Personal information
- Full name: Abdulwasiu Omotayo Showemimo
- Date of birth: 10 October 1988 (age 37)
- Place of birth: Lagos, Nigeria
- Position: Centre back

Team information
- Current team: Abia Warriors F.C.

Youth career
- 2005: Zamfara United F.C.

Senior career*
- Years: Team / Apps / (Gls)
- 2006–2008: Gateway F.C. / 38
- 2008–2011: Kano Pillars F.C.
- 2012–2013: Dolphins
- 2014–: Abia Warriors F.C.

International career
- Nigeria beach football
- 2011: Nigeria / 1 / (0)

= Abdulwasiu Showemimo =

Nigerian footballer

Abdulwasiu Omotayo Showemimo (born 10 October 1988, in Lagos) is a Nigerian defender playing for Abia Warriors F.C.

==Career==
Showemimo began his career 2005 on the youth side for Zamfara United F.C. and signed in the spring 2006 for team Gateway F.C. He played 38 games in two seasons for Gateway and signed in summer 2008 for Kano Pillars F.C.
He transferred to Dolphins before the 2012 season. In January 2014 he signed with Premier League newcomers Abia Warriors.

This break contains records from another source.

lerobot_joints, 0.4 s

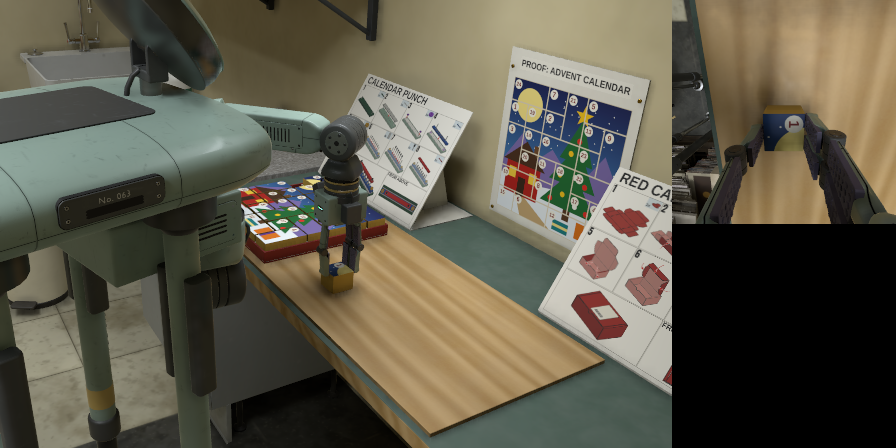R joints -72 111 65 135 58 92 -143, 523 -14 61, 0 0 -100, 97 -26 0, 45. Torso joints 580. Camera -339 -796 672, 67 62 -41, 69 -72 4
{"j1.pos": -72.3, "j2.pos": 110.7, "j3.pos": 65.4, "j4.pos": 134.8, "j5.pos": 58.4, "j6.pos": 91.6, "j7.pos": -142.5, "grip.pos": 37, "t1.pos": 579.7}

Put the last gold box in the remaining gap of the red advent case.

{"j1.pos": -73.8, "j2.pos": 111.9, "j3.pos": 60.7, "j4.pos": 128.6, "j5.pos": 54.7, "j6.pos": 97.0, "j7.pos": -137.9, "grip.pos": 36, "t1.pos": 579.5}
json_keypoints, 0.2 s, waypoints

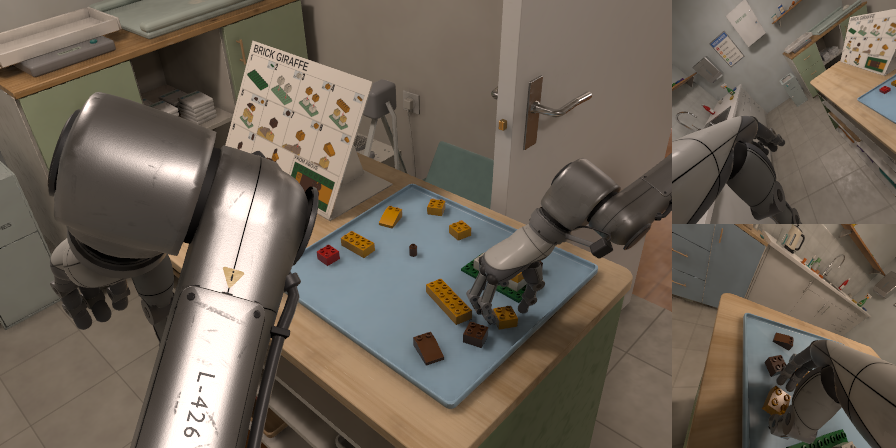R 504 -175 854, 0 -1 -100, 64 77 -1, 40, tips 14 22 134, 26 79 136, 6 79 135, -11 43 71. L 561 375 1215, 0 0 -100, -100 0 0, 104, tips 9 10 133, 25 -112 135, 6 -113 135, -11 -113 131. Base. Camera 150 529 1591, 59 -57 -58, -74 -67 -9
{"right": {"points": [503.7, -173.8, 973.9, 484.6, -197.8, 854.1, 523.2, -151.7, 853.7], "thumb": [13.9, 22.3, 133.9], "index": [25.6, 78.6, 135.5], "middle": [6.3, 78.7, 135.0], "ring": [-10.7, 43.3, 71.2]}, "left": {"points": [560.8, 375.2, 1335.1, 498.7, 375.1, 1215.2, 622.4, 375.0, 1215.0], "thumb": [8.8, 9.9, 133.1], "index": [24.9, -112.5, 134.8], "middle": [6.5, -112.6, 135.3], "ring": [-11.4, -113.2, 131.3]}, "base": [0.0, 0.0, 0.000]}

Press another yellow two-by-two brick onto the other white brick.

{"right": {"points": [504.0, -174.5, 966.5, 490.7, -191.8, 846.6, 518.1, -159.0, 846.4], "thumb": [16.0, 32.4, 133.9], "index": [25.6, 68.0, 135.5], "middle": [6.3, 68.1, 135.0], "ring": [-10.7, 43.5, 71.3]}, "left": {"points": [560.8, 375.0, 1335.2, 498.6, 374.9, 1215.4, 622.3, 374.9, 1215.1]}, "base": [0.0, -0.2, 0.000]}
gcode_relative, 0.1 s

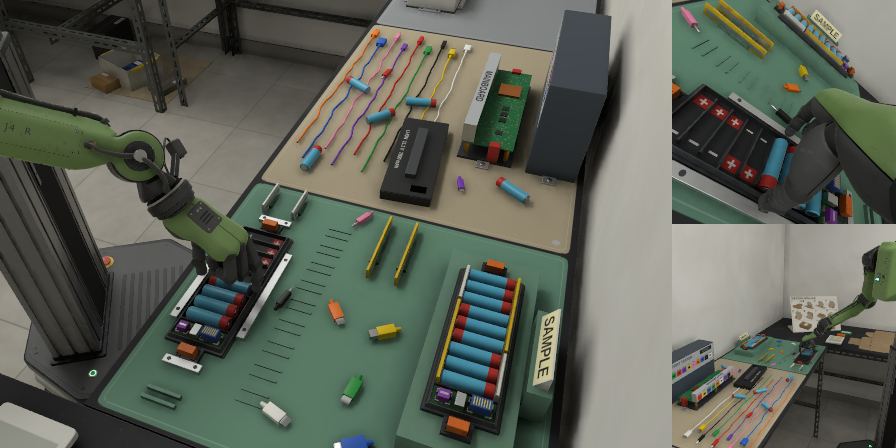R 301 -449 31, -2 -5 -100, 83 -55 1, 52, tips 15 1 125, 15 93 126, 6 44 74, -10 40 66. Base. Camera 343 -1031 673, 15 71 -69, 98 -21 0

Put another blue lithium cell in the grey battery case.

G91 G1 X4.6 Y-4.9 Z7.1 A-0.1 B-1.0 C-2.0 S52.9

== International career ==
He was called up for the camp prior to November 2010 friendly against Iran, but had to drop out due to an injury. He made his Eagles' debut as a substitute in the February 2011 friendly against Sierra Leone.
Showemimo represented previously the Nigeria beach football team in an International tournament in South Africa.